The above amount is calculated based on the ratio of the amounts of the raw material monomer, the bireactive monomer, and the polymerization initiator of the polyester resin segment and the vinyl resin segment, and the amount of dehydration due to polycondensation in the polyester resin segment and the like is not taken into consideration. When a polymerization initiator is used, the mass of the polymerization initiator is included in the vinyl resin segment for calculation.

[Physical characteristics of amorphous composite resin (A)]
The acid value of the composite resin (A) is preferably 5 mgKOH / g or more, more preferably 8 mgKOH / g or more, still more preferably 10 mgKOH / g or more, and preferably 40 mgKOH / g or less, more preferably 35 mgKOH / g. Below, it is more preferably 30 mgKOH / g or less, further preferably 23 mgKOH / g or less, and further preferably 17 mgKOH / g or less from the viewpoint of gloss and carrier contamination resistance.

The hydroxyl value of the composite resin (A) is preferably 5 mgKOH / g or more, more preferably 15 mgKOH / g or more, still more preferably 20 mgKOH / g or more, still more preferably 25 mgKOH / g or more, and preferably 60 mgKOH / g or more. Hereinafter, it is more preferably 50 mgKOH / g or less, still more preferably 40 mgKOH / g or less.

The softening point of the composite resin (A) is preferably 70 ° C. or higher, more preferably 90 ° C. or higher, still more preferably 100 ° C. or higher, still more preferably 110 ° C. or higher, and from the viewpoint of further improving the low temperature fixability. It is preferably 140 ° C. or lower, more preferably 130 ° C. or lower, and further preferably 125 ° C. or lower.

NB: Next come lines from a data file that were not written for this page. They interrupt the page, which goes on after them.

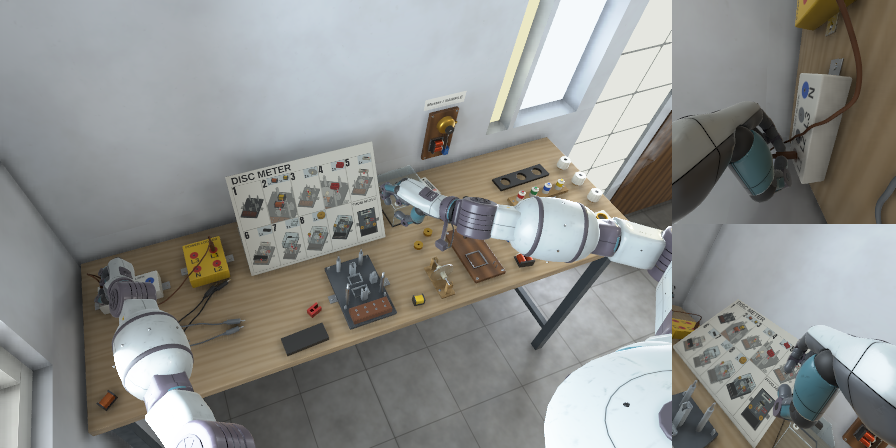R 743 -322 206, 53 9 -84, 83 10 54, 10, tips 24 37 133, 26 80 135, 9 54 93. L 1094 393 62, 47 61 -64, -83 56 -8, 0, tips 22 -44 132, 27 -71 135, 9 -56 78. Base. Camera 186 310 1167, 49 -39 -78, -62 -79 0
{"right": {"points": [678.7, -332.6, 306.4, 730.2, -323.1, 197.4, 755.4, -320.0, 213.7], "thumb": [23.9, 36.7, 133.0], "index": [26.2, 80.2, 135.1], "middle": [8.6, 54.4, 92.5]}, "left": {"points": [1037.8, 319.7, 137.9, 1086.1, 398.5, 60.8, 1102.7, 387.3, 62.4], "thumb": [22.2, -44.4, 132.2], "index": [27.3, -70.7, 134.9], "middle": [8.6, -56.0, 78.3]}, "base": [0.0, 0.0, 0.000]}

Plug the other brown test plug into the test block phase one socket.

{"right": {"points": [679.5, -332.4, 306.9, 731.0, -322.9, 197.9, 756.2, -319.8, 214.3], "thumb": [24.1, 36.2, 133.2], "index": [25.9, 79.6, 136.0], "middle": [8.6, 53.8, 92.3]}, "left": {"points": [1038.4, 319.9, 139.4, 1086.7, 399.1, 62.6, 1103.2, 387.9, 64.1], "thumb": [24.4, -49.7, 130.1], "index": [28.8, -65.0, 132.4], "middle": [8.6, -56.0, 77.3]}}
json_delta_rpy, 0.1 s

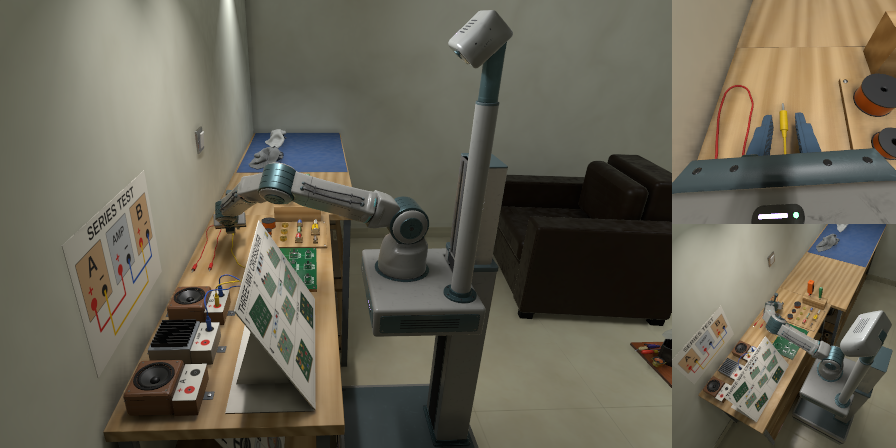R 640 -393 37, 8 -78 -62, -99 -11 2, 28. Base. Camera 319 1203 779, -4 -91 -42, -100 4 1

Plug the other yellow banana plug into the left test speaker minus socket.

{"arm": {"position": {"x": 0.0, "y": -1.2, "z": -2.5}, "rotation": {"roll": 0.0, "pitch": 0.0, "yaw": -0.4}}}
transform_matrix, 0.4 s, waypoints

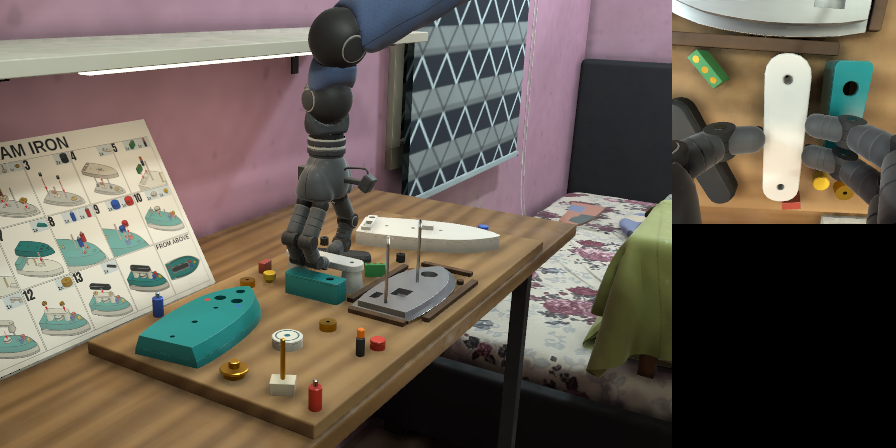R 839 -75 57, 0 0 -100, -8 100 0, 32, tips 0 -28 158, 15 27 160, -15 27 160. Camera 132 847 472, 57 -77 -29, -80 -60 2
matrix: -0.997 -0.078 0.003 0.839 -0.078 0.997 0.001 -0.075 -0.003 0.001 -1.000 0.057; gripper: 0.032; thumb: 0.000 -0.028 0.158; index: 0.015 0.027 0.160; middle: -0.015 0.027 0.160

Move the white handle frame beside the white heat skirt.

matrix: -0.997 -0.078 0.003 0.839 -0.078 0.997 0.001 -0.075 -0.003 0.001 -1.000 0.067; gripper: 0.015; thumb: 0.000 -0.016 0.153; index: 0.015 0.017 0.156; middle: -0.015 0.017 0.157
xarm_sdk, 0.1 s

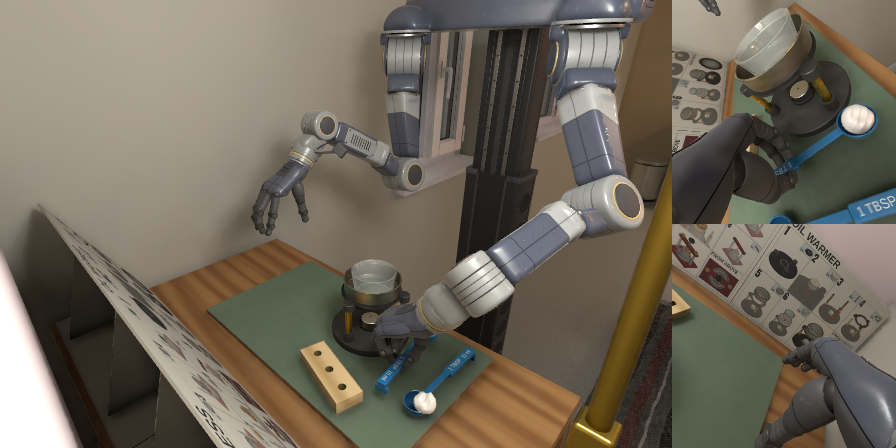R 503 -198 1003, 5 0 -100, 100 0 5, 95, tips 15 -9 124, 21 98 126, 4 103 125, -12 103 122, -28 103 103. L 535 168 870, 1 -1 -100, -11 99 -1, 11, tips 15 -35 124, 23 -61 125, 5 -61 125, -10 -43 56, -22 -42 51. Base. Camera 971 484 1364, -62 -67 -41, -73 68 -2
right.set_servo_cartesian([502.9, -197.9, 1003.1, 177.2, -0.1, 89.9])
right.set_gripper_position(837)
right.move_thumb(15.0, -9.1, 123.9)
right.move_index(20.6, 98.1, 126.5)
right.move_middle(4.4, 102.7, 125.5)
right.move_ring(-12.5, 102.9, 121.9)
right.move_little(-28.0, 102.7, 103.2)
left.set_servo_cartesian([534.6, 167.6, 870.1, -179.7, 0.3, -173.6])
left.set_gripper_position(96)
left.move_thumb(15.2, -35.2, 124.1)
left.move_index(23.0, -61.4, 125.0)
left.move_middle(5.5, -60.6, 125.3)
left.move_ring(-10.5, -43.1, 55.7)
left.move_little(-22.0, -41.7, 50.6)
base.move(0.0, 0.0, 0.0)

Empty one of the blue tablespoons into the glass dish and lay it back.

The glass transition temperature of the composite resin (A) is 45 ° C. or higher from the viewpoint of obtaining a toner having excellent low-temperature fixability, gloss, and carrier stain resistance, and from the viewpoint of further improving the gloss and carrier stain resistance. It is preferably 48 ° C. or higher, more preferably 50 ° C. or higher, still more preferably 52 ° C. or higher, and preferably 70 ° C. or lower, more preferably 60 ° C. or lower, still more preferably 55 ° C. or lower.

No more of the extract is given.